Bloom by Alisa Andrasek and Jose Sanchez from The Bartlett School of Architecture at UCL.

Phaidon's eye on the architecture world - 25.07.12

This week we look at low-rises in Beijing, Brazil's lantern house, and Yo! Sushi's new real-estate venture

Not so far pavilions  Design excellence - or something like it - is coming to central London as part of the Cultural Olympiad courtesy of lecturers at the UCL Bartlett School of Architecture. Their five pavilions, including gazeboes for growing algae in, a house formed from national flags, and Bloom (pictured), a pavilion that can be changed and rebuilt by members of the public, will begin to appear around the city from tomorrow. Look out for the gazebo in Euston Square Gardens, an urban garden of recyclable cells at Trafalgar Square, a house of flags in Parliament Square, story-telling trees in South Kensington, and a pavilion-scale tea machine at Victoria Park.

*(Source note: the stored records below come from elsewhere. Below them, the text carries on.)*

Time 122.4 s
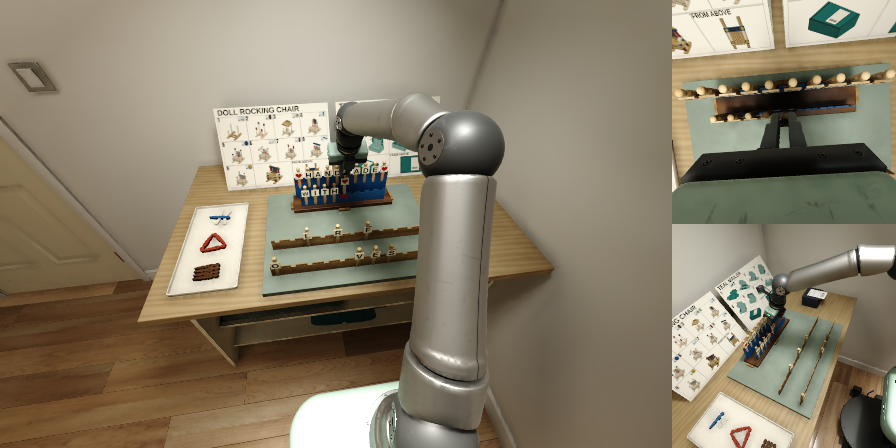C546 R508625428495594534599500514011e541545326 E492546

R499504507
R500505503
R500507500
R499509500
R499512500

China eschews skyscrapers  International firm Atkins has got the thumbs up for a surprisingly low-rise development in Beijing. The architects' aim was to create a streetscape akin to London's Soho, for this is the new National Advertising Industry Park, to be built near the Central Business District. As such, it's aimed at creative agencies, and comprises more than 30 buildings - many of them just a few storeys tall - sitting on the banks of the Tonghui River.

 

Beijing's National Advertising Industry Park
Beijing's National Advertising Industry Park

Fresh talent for the arts  David Kohn Architects, which won the 2009 Young Architect of the Year, is about as close to the arts and architecture sector as it's possible to get. Projects include a rooftop pavilion for the Architecture Foundation, a community arts centre in East London, and a restaurant for the Royal Academy of Arts. Now it's added another arts-related project to its portfolio with the conversion of a disused sweet factory in Hackney Wick, east London into an arts centre called the White Building.

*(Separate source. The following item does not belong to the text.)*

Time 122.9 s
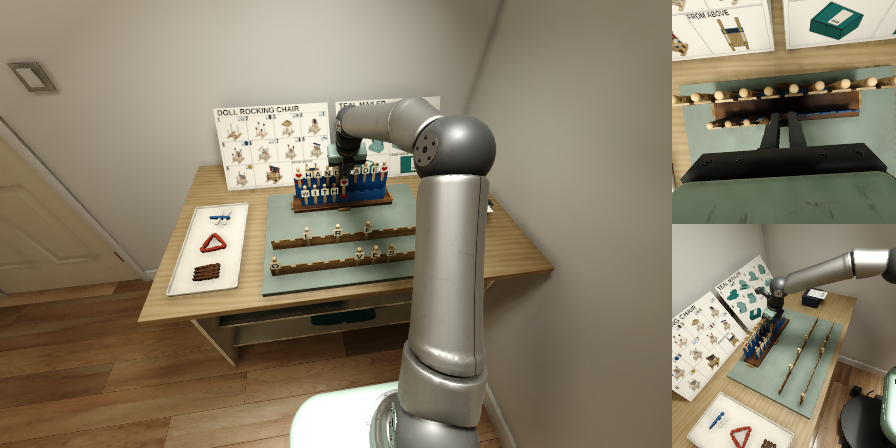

Canada honours eco design  The Canada Council for the Arts has awarded Paul Raff Studio with the prestigious Ronald J. Thom Award for Early Design Achievement. The $10,000 prize is in recognition of the Toronto-based firm's imaginative use of low-cost, locally sourced materials used in its buildings over the last decade. Raff himself is no stranger to gongs; in 2001, he picked the Ontario Association of Architects' Allied Arts Award for lifetime achievement - its youngest ever recipient.

From sushi to sitting rooms  Simon Woodroffe, the high-profile founder of YO!Sushi and YOTEL, is turning his hand to housing. In September he launches YO! Home, low-cost housing in new-build apartment blocks and office block conversions in cities around the world. These will be transformer spaces, the idea being that each YO! Home can manifest itself into a number of different rooms through sliding walls and the touch of a button.

20.87's São Paulo light house
20.87's São Paulo light house

São Paulo's light fantastic A clever use of plastic panels and LED lighting has transformed an old house in São Paulo into an outsized lantern. Brazilian firm 20.87 pulled off the illuminating feat by constructing a wooden frame around the building and screwing translucent corrugated panels on. And it's not only the house's look that has changed, its use has too. It's now a gallery space for neighbouring design store MiCasa.

 

David Chipperfield's Piana Alessichair
David Chipperfield's Piana Alessichair

Chipperfield, but not as we know it  The world can never have enough chairs, particularly if they combine form and function as well as the Piana Alessichair. Designed by David Chipperfield for Alessi, it's a simple folding chair in polypropylene and glass fibre. Brilliantly, the Piana Alessichair - priced £197 - folds completely flat so that it can be stacked horizontally. It comes in six pleasing colours.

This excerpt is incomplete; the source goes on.